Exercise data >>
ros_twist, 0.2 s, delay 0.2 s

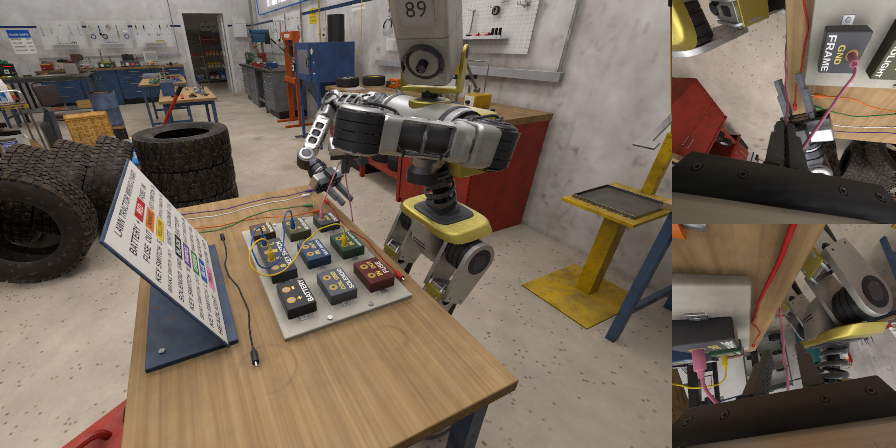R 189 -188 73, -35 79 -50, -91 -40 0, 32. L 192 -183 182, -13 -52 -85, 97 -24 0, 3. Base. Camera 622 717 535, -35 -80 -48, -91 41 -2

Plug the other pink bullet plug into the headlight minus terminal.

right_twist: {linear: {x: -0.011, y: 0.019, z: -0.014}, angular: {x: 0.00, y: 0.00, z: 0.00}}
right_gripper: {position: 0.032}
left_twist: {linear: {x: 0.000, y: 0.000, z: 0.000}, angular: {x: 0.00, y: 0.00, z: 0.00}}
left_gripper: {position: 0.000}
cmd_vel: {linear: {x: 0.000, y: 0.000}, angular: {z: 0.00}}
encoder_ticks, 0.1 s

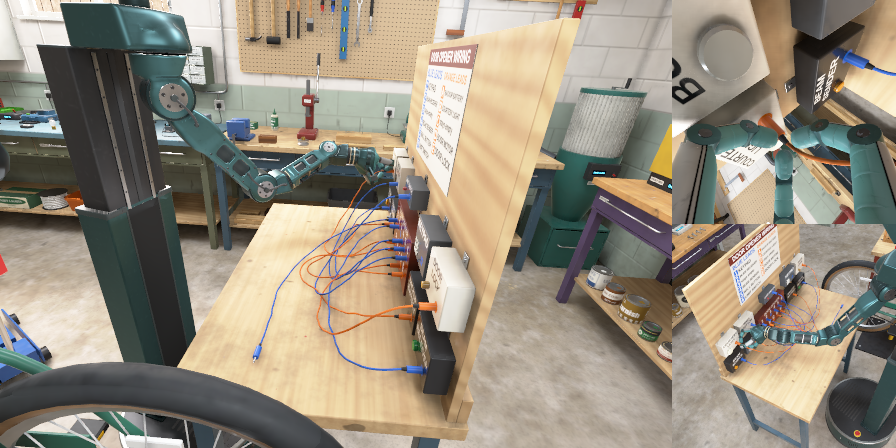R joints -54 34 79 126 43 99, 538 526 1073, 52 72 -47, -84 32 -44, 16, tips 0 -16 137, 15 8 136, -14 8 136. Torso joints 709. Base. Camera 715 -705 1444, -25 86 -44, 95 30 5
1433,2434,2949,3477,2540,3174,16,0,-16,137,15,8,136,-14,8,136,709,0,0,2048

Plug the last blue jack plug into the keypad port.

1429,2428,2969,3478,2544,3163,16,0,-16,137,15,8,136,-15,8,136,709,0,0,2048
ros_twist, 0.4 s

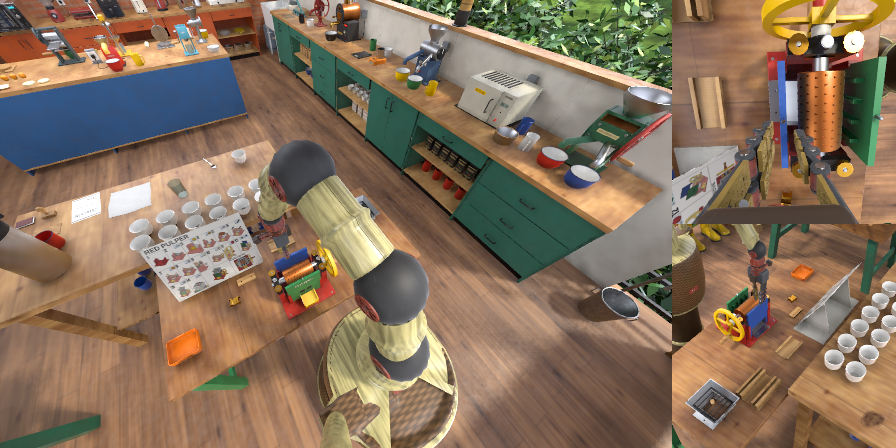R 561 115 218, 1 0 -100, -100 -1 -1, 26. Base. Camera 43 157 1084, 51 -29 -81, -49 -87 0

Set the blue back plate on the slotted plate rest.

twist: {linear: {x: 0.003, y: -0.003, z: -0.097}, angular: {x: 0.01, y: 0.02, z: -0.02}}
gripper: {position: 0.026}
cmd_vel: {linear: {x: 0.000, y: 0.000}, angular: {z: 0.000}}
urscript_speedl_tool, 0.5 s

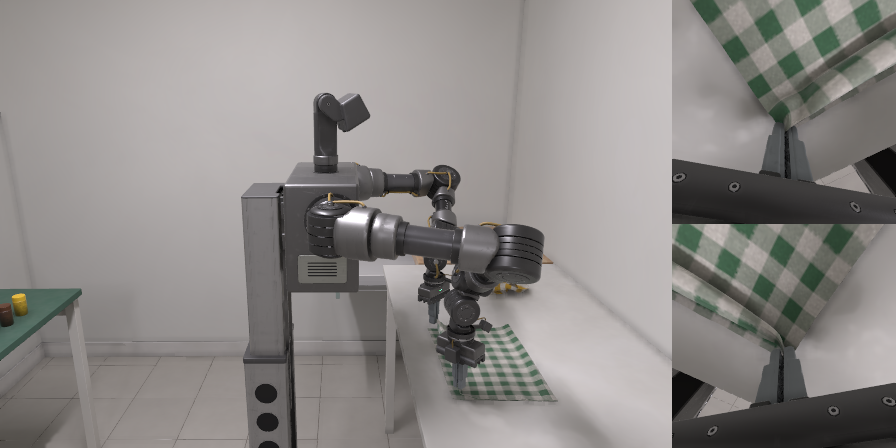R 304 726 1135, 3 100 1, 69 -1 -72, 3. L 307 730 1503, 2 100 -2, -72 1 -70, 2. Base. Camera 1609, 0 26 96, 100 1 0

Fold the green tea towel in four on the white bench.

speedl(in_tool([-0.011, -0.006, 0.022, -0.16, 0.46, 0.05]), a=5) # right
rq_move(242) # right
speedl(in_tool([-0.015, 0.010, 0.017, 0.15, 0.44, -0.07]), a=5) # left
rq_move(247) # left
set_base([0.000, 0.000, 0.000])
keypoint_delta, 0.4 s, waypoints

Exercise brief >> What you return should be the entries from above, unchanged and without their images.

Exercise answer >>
ros_twist, 0.2 s, delay 0.2 s

R 189 -188 73, -35 79 -50, -91 -40 0, 32. L 192 -183 182, -13 -52 -85, 97 -24 0, 3. Base. Camera 622 717 535, -35 -80 -48, -91 41 -2

Plug the other pink bullet plug into the headlight minus terminal.

right_twist: {linear: {x: -0.011, y: 0.019, z: -0.014}, angular: {x: 0.00, y: 0.00, z: 0.00}}
right_gripper: {position: 0.032}
left_twist: {linear: {x: 0.000, y: 0.000, z: 0.000}, angular: {x: 0.00, y: 0.00, z: 0.00}}
left_gripper: {position: 0.000}
cmd_vel: {linear: {x: 0.000, y: 0.000}, angular: {z: 0.00}}
encoder_ticks, 0.1 s

R joints -54 34 79 126 43 99, 538 526 1073, 52 72 -47, -84 32 -44, 16, tips 0 -16 137, 15 8 136, -14 8 136. Torso joints 709. Base. Camera 715 -705 1444, -25 86 -44, 95 30 5
1433,2434,2949,3477,2540,3174,16,0,-16,137,15,8,136,-14,8,136,709,0,0,2048

Plug the last blue jack plug into the keypad port.

1429,2428,2969,3478,2544,3163,16,0,-16,137,15,8,136,-15,8,136,709,0,0,2048
ros_twist, 0.4 s

R 561 115 218, 1 0 -100, -100 -1 -1, 26. Base. Camera 43 157 1084, 51 -29 -81, -49 -87 0

Set the blue back plate on the slotted plate rest.

twist: {linear: {x: 0.003, y: -0.003, z: -0.097}, angular: {x: 0.01, y: 0.02, z: -0.02}}
gripper: {position: 0.026}
cmd_vel: {linear: {x: 0.000, y: 0.000}, angular: {z: 0.000}}
urscript_speedl_tool, 0.5 s

R 304 726 1135, 3 100 1, 69 -1 -72, 3. L 307 730 1503, 2 100 -2, -72 1 -70, 2. Base. Camera 1609, 0 26 96, 100 1 0

Fold the green tea towel in four on the white bench.

speedl(in_tool([-0.011, -0.006, 0.022, -0.16, 0.46, 0.05]), a=5) # right
rq_move(242) # right
speedl(in_tool([-0.015, 0.010, 0.017, 0.15, 0.44, -0.07]), a=5) # left
rq_move(247) # left
set_base([0.000, 0.000, 0.000])
keypoint_delta, 0.4 s, waypoints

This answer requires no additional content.